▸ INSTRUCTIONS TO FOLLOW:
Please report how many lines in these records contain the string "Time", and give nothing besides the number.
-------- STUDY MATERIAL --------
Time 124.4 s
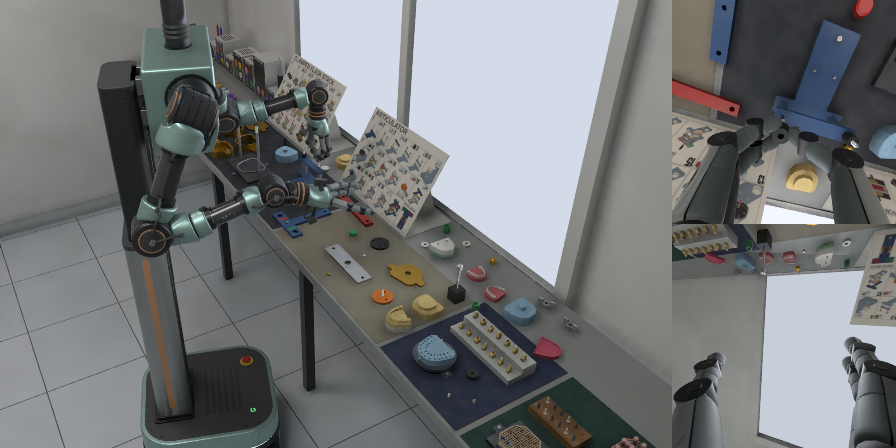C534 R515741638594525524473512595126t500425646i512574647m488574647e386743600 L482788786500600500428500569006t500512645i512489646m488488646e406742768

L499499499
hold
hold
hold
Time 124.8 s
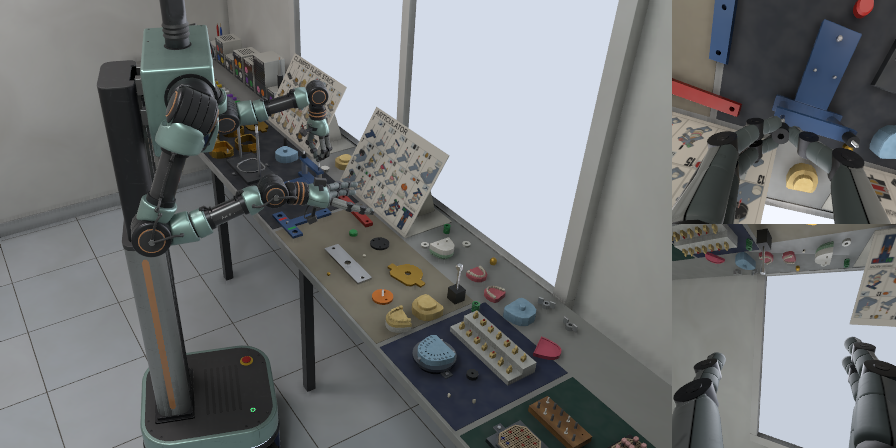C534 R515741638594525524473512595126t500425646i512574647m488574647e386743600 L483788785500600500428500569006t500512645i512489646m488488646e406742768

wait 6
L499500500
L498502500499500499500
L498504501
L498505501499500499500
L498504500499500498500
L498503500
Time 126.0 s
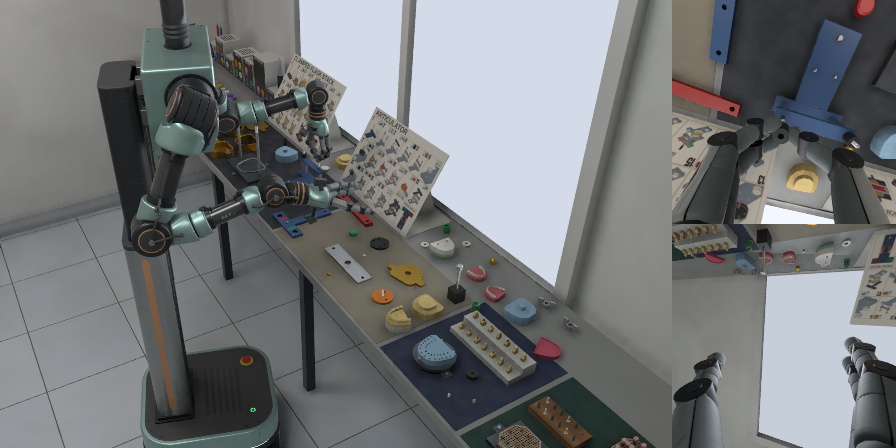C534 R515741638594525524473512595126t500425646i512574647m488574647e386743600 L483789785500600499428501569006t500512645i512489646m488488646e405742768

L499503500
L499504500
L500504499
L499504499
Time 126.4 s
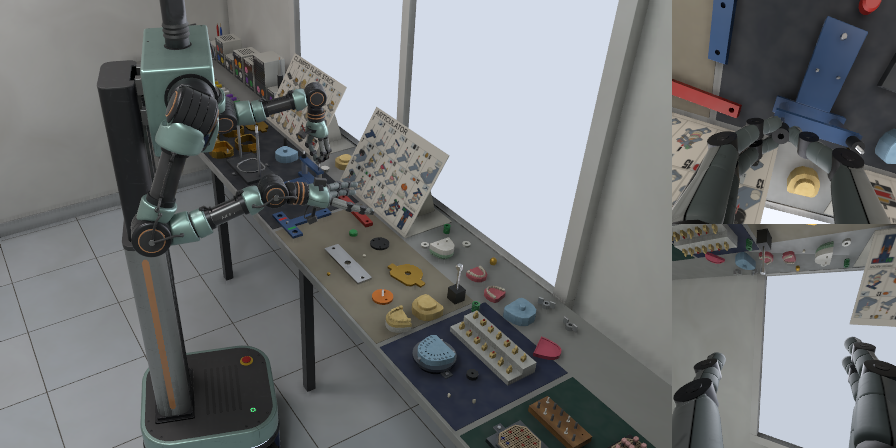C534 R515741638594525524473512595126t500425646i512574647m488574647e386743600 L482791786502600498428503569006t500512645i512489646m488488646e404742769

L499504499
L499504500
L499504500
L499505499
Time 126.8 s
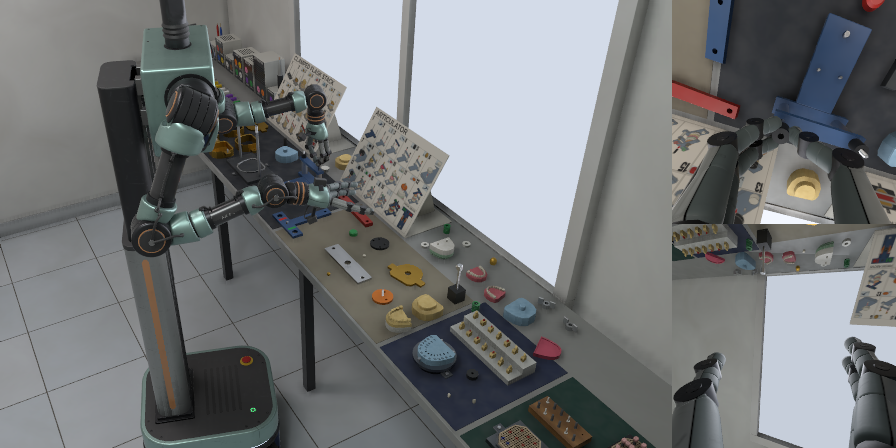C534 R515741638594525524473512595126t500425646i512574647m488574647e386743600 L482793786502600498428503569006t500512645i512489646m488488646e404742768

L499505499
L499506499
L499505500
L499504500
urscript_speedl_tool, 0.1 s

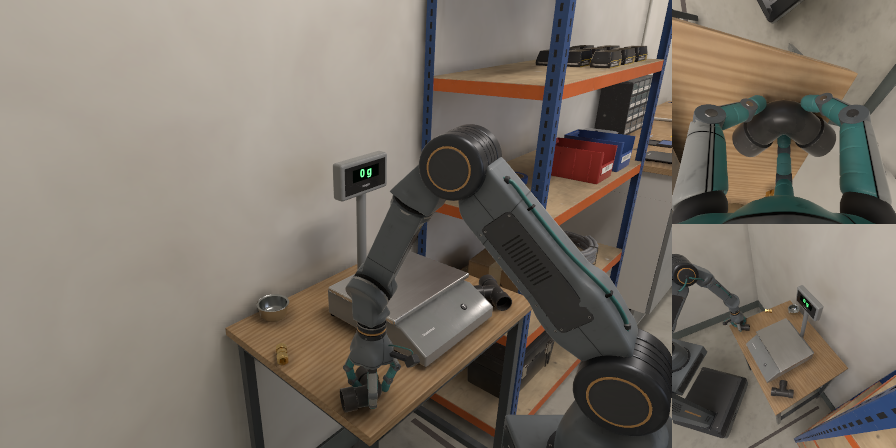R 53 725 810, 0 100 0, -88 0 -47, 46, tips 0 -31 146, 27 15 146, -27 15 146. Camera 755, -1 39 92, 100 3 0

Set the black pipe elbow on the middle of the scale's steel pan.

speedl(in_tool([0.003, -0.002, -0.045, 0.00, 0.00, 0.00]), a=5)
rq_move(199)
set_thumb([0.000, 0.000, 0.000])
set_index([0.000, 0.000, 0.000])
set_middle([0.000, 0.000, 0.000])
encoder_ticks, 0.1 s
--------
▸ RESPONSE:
5